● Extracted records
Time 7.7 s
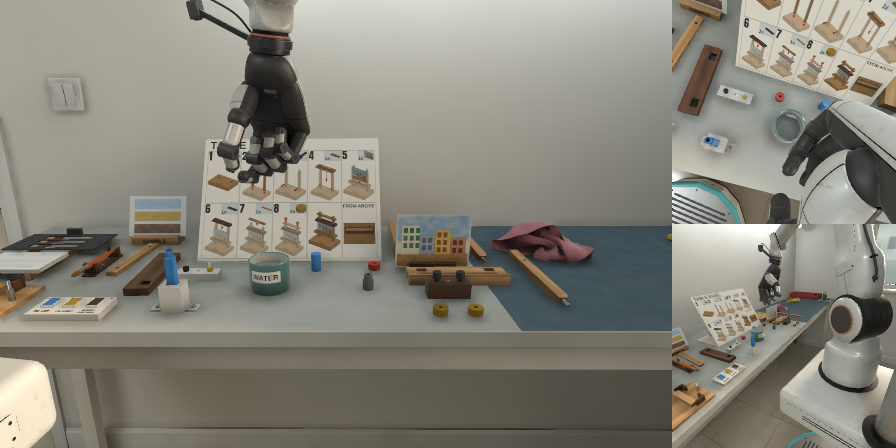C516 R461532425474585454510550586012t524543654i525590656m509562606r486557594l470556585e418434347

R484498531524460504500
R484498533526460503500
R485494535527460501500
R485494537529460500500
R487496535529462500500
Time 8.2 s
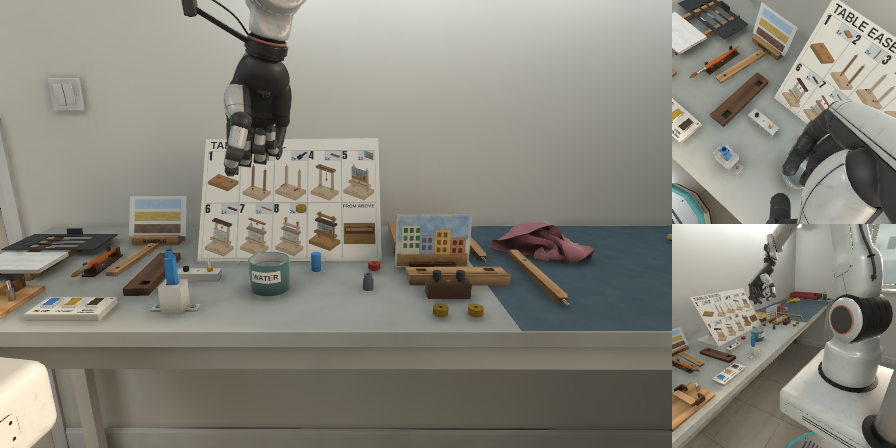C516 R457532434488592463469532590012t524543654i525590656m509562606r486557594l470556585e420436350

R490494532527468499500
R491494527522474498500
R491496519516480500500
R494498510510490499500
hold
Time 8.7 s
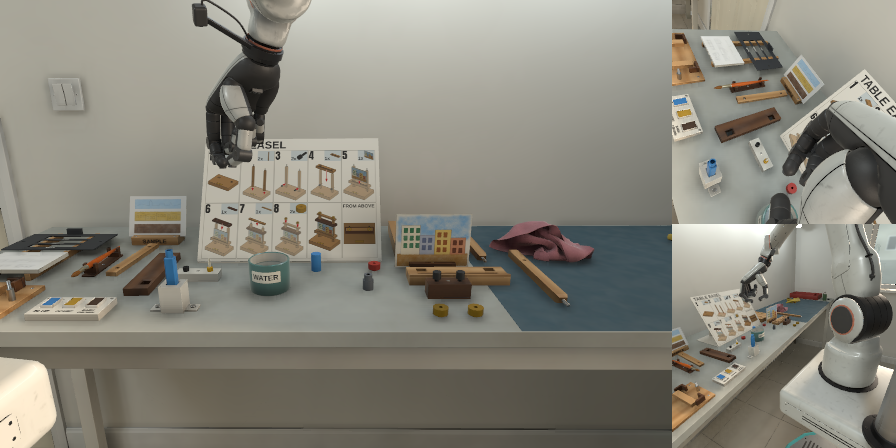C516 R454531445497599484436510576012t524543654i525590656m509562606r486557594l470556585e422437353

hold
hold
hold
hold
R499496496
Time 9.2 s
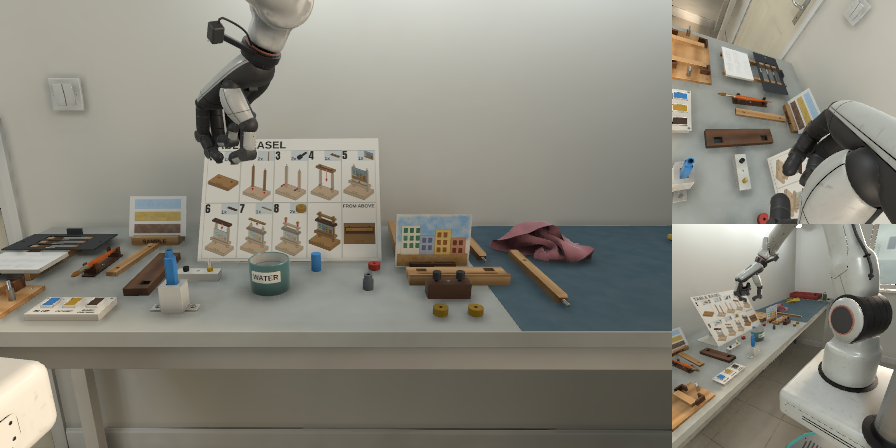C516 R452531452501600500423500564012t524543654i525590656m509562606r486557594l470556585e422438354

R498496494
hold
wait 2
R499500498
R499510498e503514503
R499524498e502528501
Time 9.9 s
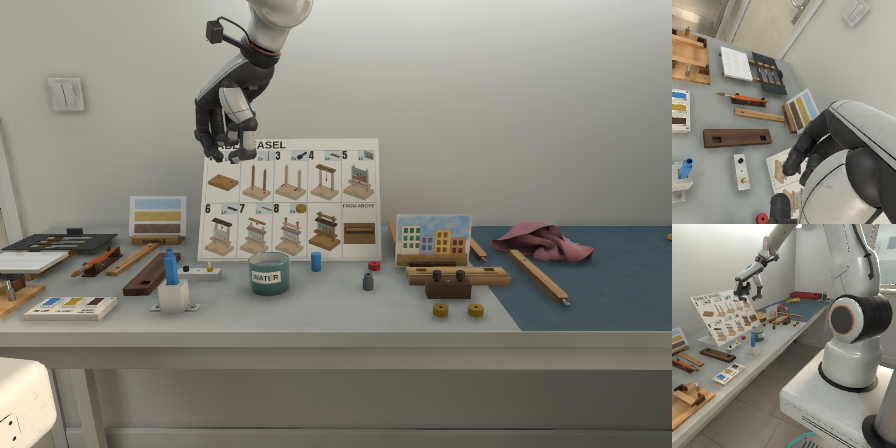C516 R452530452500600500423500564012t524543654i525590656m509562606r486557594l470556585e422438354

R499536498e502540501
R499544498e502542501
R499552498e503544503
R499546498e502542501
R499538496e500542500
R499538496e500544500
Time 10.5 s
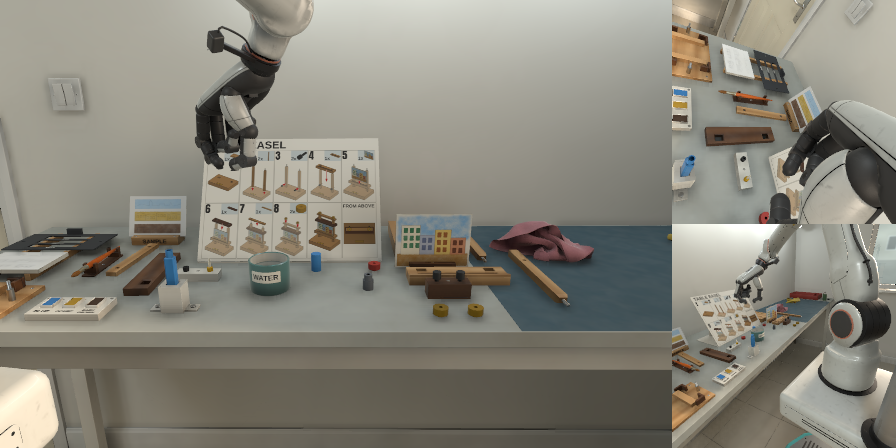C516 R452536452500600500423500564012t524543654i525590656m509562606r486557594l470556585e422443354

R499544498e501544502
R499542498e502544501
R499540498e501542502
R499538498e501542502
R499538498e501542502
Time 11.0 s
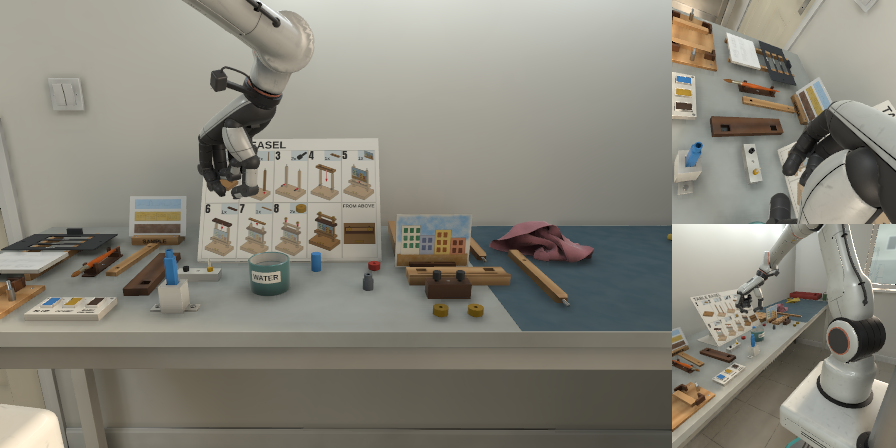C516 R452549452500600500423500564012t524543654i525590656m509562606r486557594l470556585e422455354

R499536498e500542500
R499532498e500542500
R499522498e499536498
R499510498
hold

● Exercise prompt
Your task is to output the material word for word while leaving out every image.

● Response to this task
Time 7.7 s
C516 R461532425474585454510550586012t524543654i525590656m509562606r486557594l470556585e418434347

R484498531524460504500
R484498533526460503500
R485494535527460501500
R485494537529460500500
R487496535529462500500
Time 8.2 s
C516 R457532434488592463469532590012t524543654i525590656m509562606r486557594l470556585e420436350

R490494532527468499500
R491494527522474498500
R491496519516480500500
R494498510510490499500
hold
Time 8.7 s
C516 R454531445497599484436510576012t524543654i525590656m509562606r486557594l470556585e422437353

hold
hold
hold
hold
R499496496
Time 9.2 s
C516 R452531452501600500423500564012t524543654i525590656m509562606r486557594l470556585e422438354

R498496494
hold
wait 2
R499500498
R499510498e503514503
R499524498e502528501
Time 9.9 s
C516 R452530452500600500423500564012t524543654i525590656m509562606r486557594l470556585e422438354

R499536498e502540501
R499544498e502542501
R499552498e503544503
R499546498e502542501
R499538496e500542500
R499538496e500544500
Time 10.5 s
C516 R452536452500600500423500564012t524543654i525590656m509562606r486557594l470556585e422443354

R499544498e501544502
R499542498e502544501
R499540498e501542502
R499538498e501542502
R499538498e501542502
Time 11.0 s
C516 R452549452500600500423500564012t524543654i525590656m509562606r486557594l470556585e422455354

R499536498e500542500
R499532498e500542500
R499522498e499536498
R499510498
hold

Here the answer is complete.